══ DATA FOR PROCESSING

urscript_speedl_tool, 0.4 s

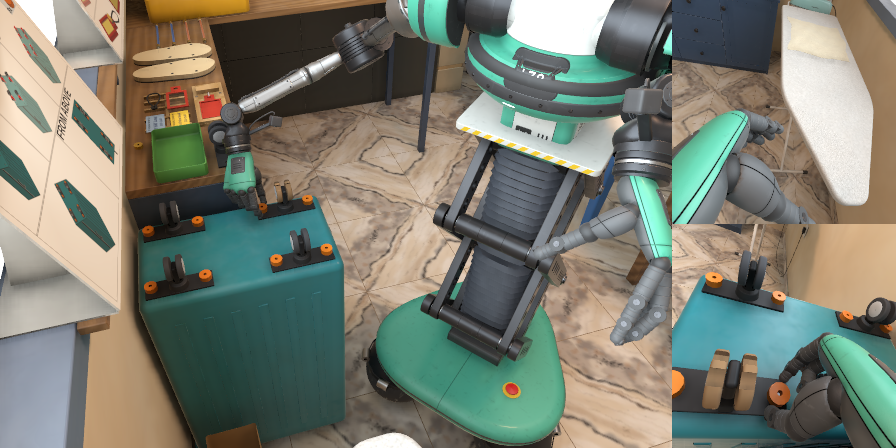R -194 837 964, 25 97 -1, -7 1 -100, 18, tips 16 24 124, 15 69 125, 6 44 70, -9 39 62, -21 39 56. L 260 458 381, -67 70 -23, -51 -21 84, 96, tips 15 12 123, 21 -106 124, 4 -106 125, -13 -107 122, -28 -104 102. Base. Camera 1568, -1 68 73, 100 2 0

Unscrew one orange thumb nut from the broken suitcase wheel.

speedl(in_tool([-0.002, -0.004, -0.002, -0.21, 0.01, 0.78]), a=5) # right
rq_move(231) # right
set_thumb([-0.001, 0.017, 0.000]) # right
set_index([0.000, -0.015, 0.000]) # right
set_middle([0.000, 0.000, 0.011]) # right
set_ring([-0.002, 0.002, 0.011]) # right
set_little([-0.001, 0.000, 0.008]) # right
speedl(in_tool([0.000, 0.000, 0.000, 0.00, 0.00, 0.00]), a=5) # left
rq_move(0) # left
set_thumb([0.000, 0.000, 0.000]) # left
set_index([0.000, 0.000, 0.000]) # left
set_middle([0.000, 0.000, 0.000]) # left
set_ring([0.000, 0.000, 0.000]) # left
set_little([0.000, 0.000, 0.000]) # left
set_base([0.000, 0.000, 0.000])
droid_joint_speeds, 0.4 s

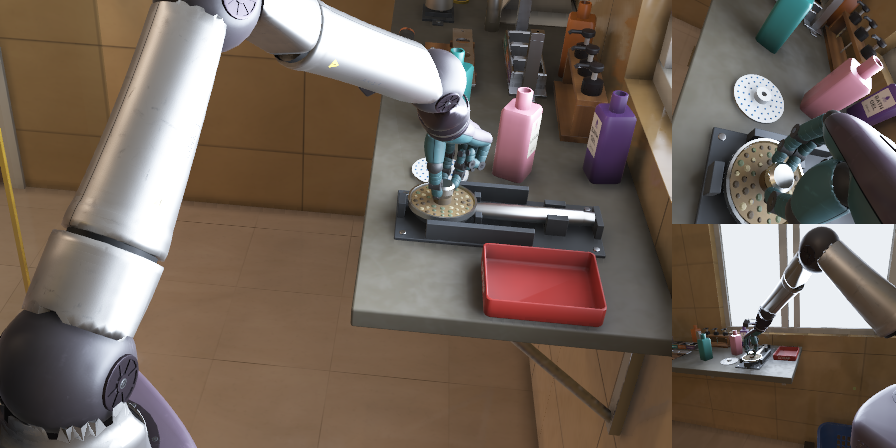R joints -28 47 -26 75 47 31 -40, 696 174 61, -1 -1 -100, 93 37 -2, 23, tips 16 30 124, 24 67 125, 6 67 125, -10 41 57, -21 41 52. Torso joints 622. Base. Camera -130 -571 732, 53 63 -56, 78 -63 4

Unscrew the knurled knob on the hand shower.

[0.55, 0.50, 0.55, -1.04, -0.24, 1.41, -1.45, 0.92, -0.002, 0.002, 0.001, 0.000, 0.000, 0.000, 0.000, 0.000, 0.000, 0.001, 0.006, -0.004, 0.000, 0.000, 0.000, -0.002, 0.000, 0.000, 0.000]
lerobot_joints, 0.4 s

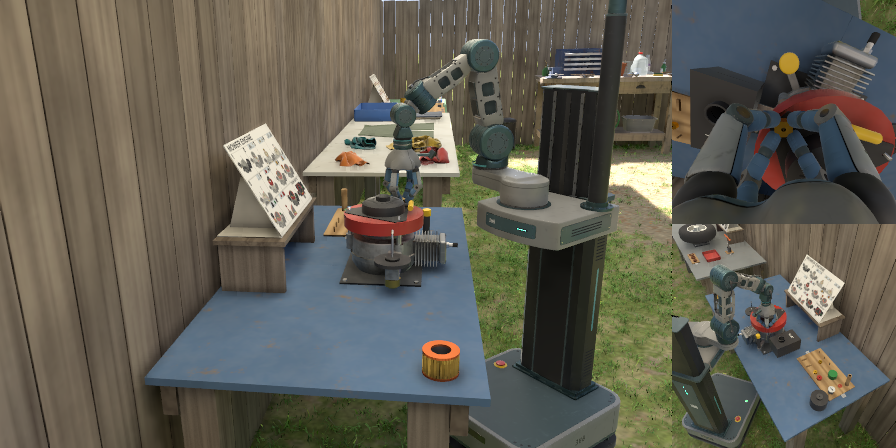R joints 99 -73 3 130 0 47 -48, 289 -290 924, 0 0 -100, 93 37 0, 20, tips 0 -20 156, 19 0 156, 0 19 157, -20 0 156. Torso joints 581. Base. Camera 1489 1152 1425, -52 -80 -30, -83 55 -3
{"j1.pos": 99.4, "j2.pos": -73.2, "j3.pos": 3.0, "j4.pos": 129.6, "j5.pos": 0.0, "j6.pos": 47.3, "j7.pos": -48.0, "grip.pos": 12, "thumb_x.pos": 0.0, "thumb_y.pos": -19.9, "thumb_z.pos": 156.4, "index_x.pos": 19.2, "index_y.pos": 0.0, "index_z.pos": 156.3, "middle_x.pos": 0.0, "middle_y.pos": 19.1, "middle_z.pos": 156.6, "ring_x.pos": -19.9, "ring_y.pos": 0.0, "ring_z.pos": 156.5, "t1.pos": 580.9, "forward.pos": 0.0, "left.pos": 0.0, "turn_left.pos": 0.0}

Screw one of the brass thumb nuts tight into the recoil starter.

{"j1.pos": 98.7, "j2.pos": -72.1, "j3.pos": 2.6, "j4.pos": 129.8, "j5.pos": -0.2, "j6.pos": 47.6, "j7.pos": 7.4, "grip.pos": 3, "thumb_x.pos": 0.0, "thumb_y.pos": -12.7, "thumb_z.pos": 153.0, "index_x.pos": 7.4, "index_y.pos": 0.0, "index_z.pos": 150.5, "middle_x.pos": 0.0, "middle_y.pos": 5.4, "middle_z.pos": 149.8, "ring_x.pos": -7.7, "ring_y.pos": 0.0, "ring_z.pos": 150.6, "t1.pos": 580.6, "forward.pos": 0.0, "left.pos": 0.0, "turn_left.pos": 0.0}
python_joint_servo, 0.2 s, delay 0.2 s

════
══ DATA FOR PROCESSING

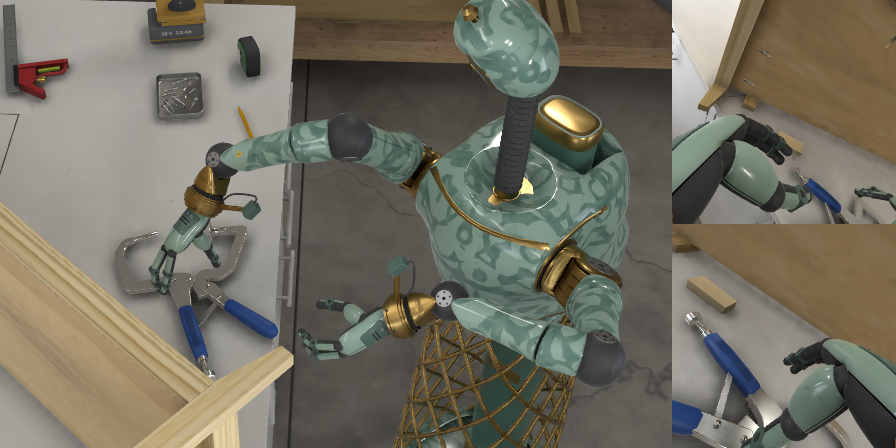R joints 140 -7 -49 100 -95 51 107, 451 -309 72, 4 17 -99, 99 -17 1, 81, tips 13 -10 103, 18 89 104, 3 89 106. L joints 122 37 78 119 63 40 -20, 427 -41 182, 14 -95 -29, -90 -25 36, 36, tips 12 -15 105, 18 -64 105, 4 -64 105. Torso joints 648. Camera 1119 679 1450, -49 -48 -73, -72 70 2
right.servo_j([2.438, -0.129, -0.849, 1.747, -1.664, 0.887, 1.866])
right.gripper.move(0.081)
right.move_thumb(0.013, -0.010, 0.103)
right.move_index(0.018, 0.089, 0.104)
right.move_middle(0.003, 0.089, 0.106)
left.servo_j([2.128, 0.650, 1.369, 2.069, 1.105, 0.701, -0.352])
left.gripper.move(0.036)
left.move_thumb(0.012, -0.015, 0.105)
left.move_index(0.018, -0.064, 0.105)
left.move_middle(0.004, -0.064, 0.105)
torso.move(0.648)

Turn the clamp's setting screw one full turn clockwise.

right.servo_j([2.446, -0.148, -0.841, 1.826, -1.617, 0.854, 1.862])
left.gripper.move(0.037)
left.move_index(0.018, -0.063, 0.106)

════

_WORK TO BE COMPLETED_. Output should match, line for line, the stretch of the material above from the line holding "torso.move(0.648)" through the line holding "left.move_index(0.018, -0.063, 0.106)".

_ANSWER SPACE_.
torso.move(0.648)

Turn the clamp's setting screw one full turn clockwise.

right.servo_j([2.446, -0.148, -0.841, 1.826, -1.617, 0.854, 1.862])
left.gripper.move(0.037)
left.move_index(0.018, -0.063, 0.106)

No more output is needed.